Tiberias Mega-Project Lands in Court as Landowners Seek NIS 20.5 Million from Av-Gad
Av-Gad’s planned large-scale project in Tiberias has ended up in court, with the landowners now seeking NIS 20.5 million in damages and asking the court to let them move ahead without the developer. The dispute centers on a project Av-Gad had promoted as a major mixed-use development near Tiberias, with hundreds of hotel rooms, a performance center, retail space and 400 luxury apartments.

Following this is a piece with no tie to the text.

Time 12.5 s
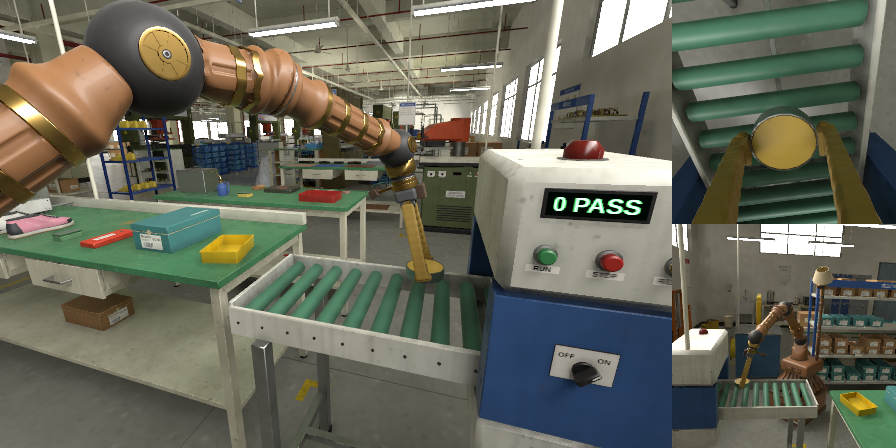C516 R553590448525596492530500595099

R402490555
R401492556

When the deal was announced in early 2023, Av-Gad said the first phase alone could generate annual revenue of NIS 132 million starting in the third year of operations, with EBITDA of NIS 85 million. The company is controlled by Michael Ratzon, who holds 50.5% and serves as chairman, and his son Raam Ratzon, the chief executive. Av-Gad said the project would be “a project unlike anything seen before” and a mix of “elegance, functionality, entrepreneurship and Zionism.”
The plaintiffs, led by former Tiberias mayor Oved Zohar, allege that Av-Gad began breaching the agreement soon after signing and failed to advance the project. They say those breaches led them to cancel the deal in February and file suit. They also claim Av-Gad registered warning notes on the land and will not remove them, blocking any attempt to continue the project without it.

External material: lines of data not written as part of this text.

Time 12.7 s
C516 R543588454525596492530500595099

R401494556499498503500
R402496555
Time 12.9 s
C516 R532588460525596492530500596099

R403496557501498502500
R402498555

According to the complaint, Av-Gad promised financial strength and resources but never provided a NIS 60 million loan it had committed to supply, intended to replace existing borrowings. The landowners also say the company failed to cover interest costs they incurred because of delays in securing new financing, and they accuse it of additional delays and attempts to create “a fictitious ownership” of the land. Av-Gad first informed investors in November 2025 that tensions had emerged after receiving a letter from the landowners alleging a clerical error in a joint-venture appendix and claiming the revenue split was unfavorable to them. Av-Gad rejected that claim. The parties then tried, unsuccessfully, to settle the dispute. Av-Gad says the agreement remains in force and that the landowners are the ones violating the contracts and the law.